Such a method of estimation the ESC symbol probability called SEE (Secondary Escape Estimation). One of the first who proposed a working version of this idea was Charles Bloom in his work on PPMZ [1][2] back in 1996, as far as I understand. If you’re interested in the topic of PPM, you definitely need to take a look at a more advanced implementation of it. We will explore another method of implementing SEE called PPMII, proposed by Dmitry Shkarin in 2001[3]. You might have seen implementation of this method under the name PPMd.

PPMII can be considered as one of the last significant advancements in PPM (I might be mistaken, but that’s the impression I have, as it is mentioned most frequently on the Internet), that’s why I decided to stop on it. The author of PPMII is an absolutely non-public person, so I can’t provide any information about him. I was only able to find examples of implementation on this website; any mentions of PPMII seem to refer back to this site. There are various versions of the implementation by the author that you can explore. During the writing of this article, I came across an implementation of the J version (sort of latest)[4] by person who happens to be the administrator of what is presumably the main forum dedicated to compression encode.su (and if believe from what I found he also countryman of mine, that just was cool for me to find out). So you can check this implementation of J version, maybe you will find it more readable or if you don’t trust the website that I’ve referred to first.

The difference between the PPMd method lies in how the contexts are quantized and how the data is adapted within them. The author made these choices based on his statistical research, and as far as I understand, it was targeted for PPM-style data (e.g., text), but data that doesn’t fit perfectly was also taken into account. This means that in theory, you can optimize modeling of SEE for a specific type of data, taking PPMd as an example. This sounds cool, but I doubt that it is useful in practice. That’s why all constant numbers that you will see should be perceived as an example and not the truth of how SEE should be done. The method of context building from the previous part was obviously not invented by myself; I just accidentally discovered it when I was looking at the PPMd implementation as a bonus. I didn’t mention this earlier to not disturb the reader on the SEE subject. Here we will look at the F version, explore new techniques, and I will try to provide some comments. In the end, I hope you will understand the idea of SEE.

SEE data

Let’s look at the image from the previous part with randomly placed MinContext on it.
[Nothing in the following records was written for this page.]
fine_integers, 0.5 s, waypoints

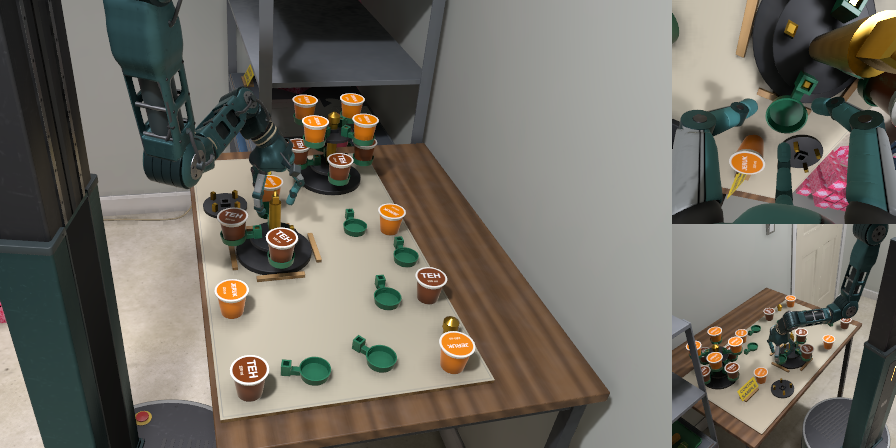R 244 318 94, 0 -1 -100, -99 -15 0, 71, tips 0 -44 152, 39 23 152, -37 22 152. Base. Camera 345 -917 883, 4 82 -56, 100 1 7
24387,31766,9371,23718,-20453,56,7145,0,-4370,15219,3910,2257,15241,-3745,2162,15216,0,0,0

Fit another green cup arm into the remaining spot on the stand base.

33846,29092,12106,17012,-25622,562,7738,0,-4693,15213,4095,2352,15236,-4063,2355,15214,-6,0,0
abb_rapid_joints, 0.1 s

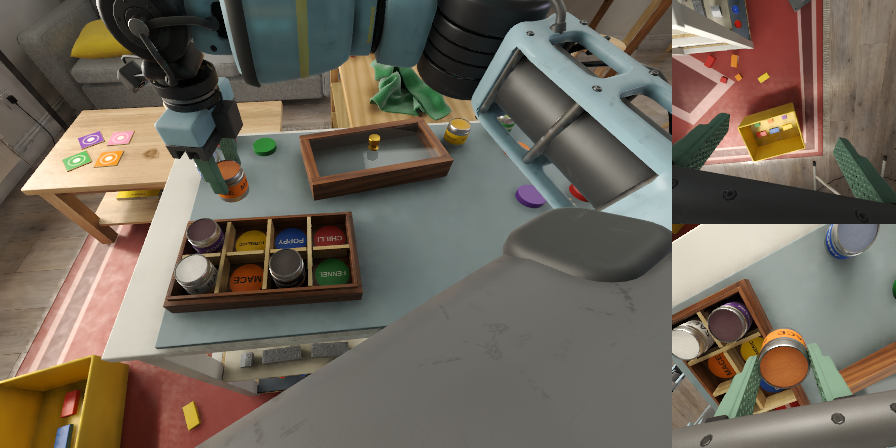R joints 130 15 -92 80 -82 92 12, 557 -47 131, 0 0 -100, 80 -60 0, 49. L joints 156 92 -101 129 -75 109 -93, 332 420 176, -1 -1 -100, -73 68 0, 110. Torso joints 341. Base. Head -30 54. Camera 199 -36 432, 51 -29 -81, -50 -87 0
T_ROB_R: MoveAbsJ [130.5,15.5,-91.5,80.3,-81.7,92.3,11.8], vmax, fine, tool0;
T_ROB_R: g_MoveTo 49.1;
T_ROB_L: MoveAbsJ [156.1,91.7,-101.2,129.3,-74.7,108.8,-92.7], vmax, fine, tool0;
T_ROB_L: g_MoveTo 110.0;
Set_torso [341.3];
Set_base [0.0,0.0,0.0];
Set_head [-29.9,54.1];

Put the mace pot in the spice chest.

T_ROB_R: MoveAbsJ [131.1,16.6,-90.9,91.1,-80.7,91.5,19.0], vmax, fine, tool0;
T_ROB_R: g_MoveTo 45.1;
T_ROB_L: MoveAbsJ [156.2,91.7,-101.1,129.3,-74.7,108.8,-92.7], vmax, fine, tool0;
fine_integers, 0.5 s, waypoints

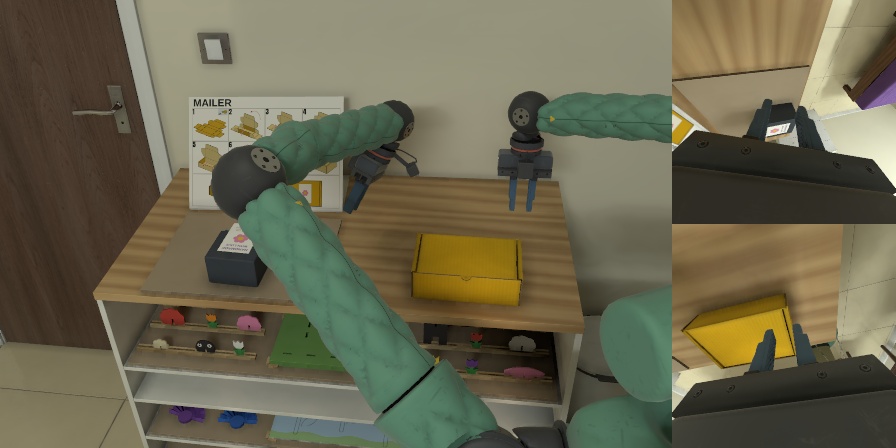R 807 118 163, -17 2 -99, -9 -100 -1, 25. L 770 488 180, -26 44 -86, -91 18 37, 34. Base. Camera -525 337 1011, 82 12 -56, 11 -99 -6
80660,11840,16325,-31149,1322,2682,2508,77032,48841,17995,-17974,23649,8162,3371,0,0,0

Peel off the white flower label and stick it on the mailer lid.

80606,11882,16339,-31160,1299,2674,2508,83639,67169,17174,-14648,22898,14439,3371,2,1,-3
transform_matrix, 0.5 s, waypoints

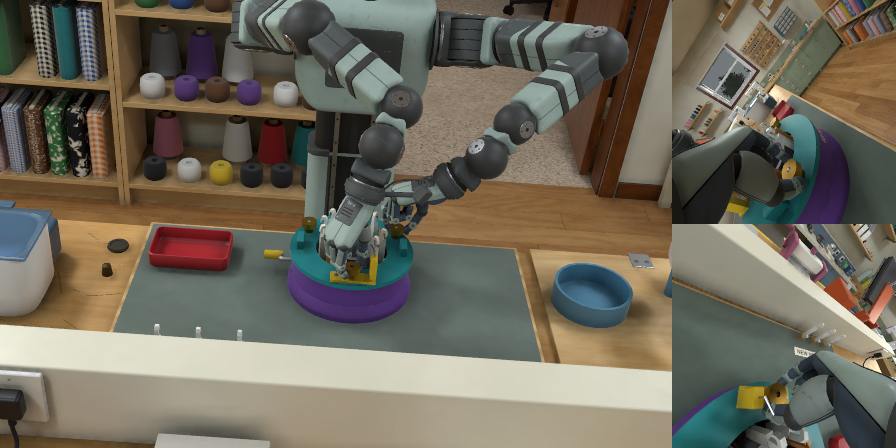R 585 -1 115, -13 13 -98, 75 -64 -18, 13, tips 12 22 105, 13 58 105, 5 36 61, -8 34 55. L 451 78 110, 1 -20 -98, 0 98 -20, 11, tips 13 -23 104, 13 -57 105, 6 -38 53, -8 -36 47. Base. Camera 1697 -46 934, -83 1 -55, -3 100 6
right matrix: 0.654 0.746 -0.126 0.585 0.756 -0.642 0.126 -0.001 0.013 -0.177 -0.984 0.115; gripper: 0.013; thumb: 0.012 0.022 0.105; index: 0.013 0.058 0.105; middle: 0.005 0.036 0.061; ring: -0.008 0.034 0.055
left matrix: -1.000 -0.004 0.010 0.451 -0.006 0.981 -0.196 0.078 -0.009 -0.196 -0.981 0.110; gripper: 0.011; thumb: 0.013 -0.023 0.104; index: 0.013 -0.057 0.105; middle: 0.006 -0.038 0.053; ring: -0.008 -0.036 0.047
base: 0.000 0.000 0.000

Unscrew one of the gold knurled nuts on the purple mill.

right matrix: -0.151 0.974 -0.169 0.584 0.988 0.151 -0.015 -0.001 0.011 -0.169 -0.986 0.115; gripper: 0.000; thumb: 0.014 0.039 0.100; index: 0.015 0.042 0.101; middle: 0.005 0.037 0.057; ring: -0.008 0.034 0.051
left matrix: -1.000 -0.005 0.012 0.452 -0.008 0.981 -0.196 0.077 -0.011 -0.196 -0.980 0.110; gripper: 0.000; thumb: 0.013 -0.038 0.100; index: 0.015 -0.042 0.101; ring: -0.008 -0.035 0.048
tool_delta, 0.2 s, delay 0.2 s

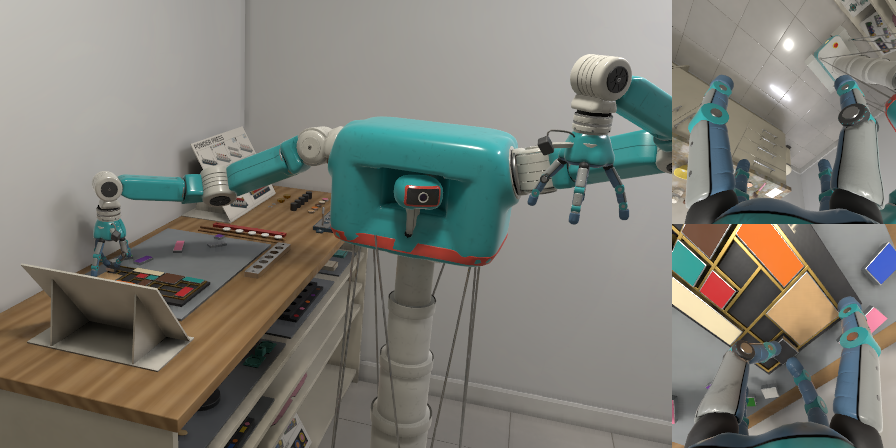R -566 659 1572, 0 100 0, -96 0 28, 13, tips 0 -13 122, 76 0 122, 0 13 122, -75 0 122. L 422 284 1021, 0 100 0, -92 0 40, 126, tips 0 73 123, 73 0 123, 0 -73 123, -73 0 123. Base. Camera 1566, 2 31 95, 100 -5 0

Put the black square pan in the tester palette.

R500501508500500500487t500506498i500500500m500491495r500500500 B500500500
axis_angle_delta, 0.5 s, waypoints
A complete list of parameters by which we can divide contexts based on the significance of their influence you can check in the author’s work (although it may not exactly match the latest versions of PPMd). I’ll list only the parameters that we will use:

the frequency of the symbol in the binary context
the count of the symbol in the context
the difference in symbol count between current CM(k) and its child CM(k - 1)
the count of the previous masked symbols from CM(k + 1)
the difference between the count of masked symbols and the count of symbols in the current context
the ratio of the total frequency of all symbols in the current context to the count of symbols in it.

We can also consider the order of the context, but the PPMII style of SEE doesn’t use it, unlike PPMZ. To obtain useful information from the gathered statistics, we don’t use every possible combination of values from the enumerated parameters but rather quantize them to a reasonable range. The more a parameter affects the accuracy of prediction of exiting from a context event, the more useful it will be to have more values for it after quantization.

We will introduce several new functions for encoding and decoding, but this time I will not show code for decoding to save time and space and because it is 90% the same as the encoding code. So if you have already read the previous two articles on PPM, you will easily understand the decoding part without my comments.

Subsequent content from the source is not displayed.